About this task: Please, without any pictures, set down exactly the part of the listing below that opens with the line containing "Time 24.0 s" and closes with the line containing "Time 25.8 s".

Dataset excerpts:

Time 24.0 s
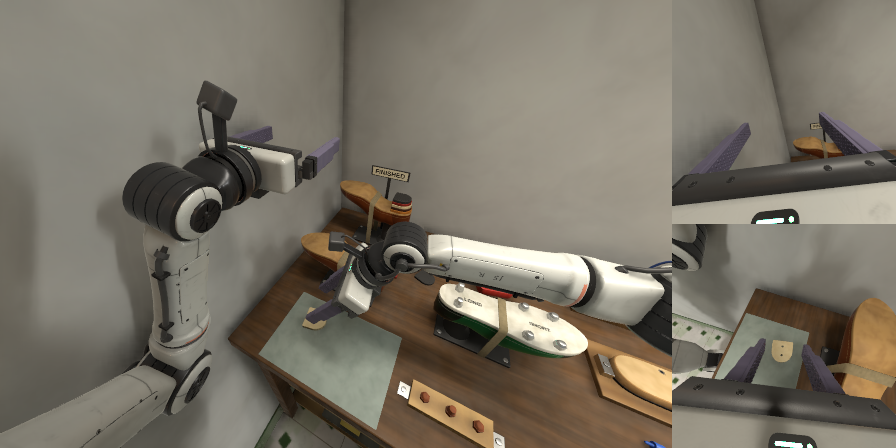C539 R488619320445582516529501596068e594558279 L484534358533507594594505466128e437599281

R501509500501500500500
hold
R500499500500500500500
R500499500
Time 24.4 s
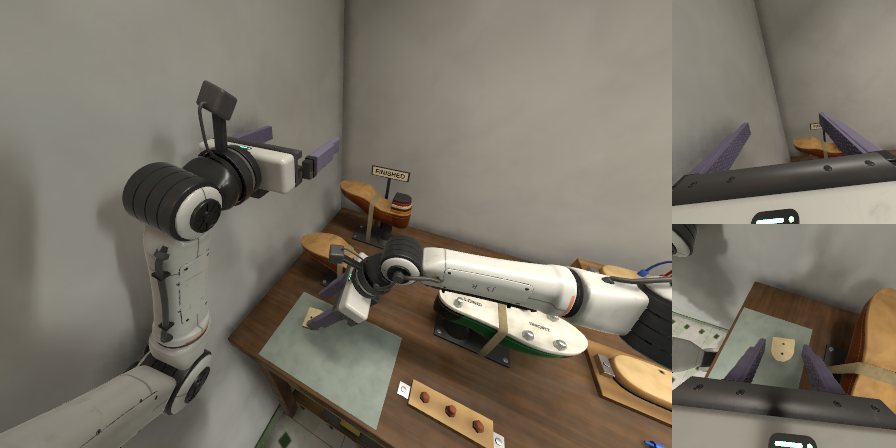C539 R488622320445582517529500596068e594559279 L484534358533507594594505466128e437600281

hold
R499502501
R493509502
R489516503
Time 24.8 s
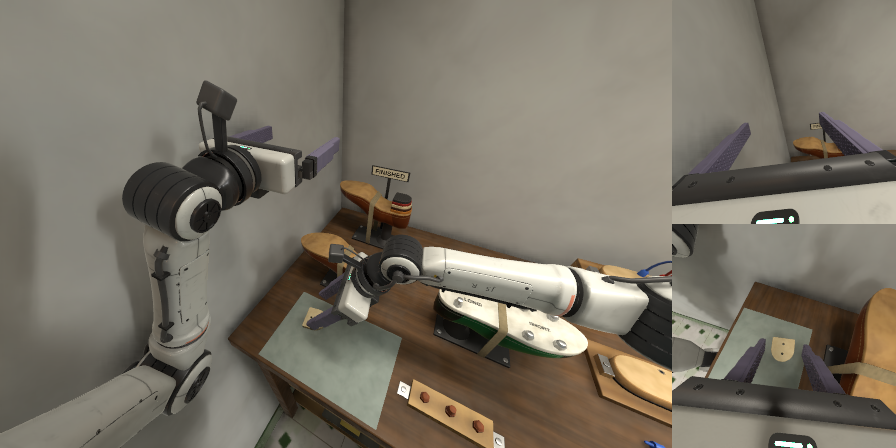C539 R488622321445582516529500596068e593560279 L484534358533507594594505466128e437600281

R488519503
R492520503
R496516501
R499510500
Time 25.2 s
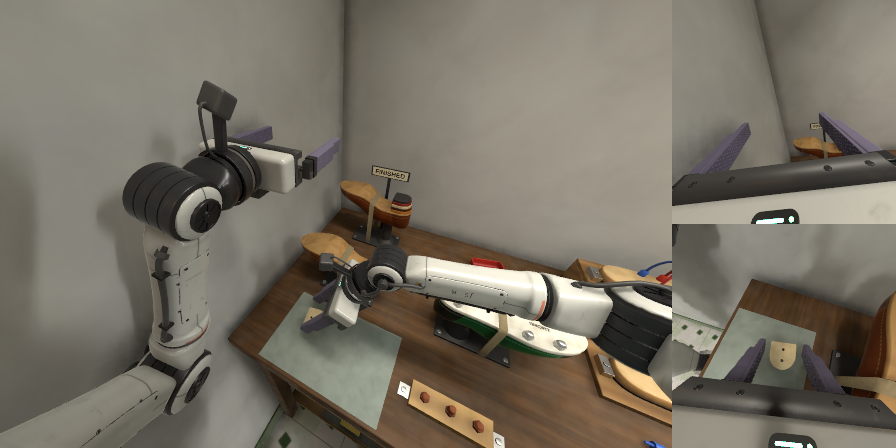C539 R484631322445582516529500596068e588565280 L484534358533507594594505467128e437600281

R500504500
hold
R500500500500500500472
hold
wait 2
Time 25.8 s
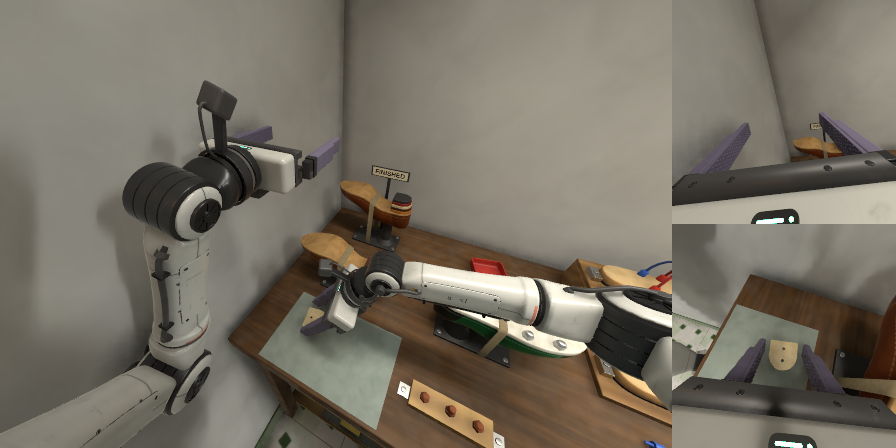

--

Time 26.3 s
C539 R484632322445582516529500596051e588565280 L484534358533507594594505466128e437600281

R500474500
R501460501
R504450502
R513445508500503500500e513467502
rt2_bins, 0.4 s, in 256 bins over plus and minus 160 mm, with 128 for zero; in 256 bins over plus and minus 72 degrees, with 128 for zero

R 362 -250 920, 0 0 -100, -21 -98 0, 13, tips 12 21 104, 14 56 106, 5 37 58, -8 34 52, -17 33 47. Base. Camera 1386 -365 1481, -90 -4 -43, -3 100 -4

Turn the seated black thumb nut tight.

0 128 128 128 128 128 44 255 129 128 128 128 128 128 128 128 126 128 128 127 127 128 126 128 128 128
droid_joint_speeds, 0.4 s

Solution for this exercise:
Time 24.0 s
C539 R488619320445582516529501596068e594558279 L484534358533507594594505466128e437599281

R501509500501500500500
hold
R500499500500500500500
R500499500
Time 24.4 s
C539 R488622320445582517529500596068e594559279 L484534358533507594594505466128e437600281

hold
R499502501
R493509502
R489516503
Time 24.8 s
C539 R488622321445582516529500596068e593560279 L484534358533507594594505466128e437600281

R488519503
R492520503
R496516501
R499510500
Time 25.2 s
C539 R484631322445582516529500596068e588565280 L484534358533507594594505467128e437600281

R500504500
hold
R500500500500500500472
hold
wait 2
Time 25.8 s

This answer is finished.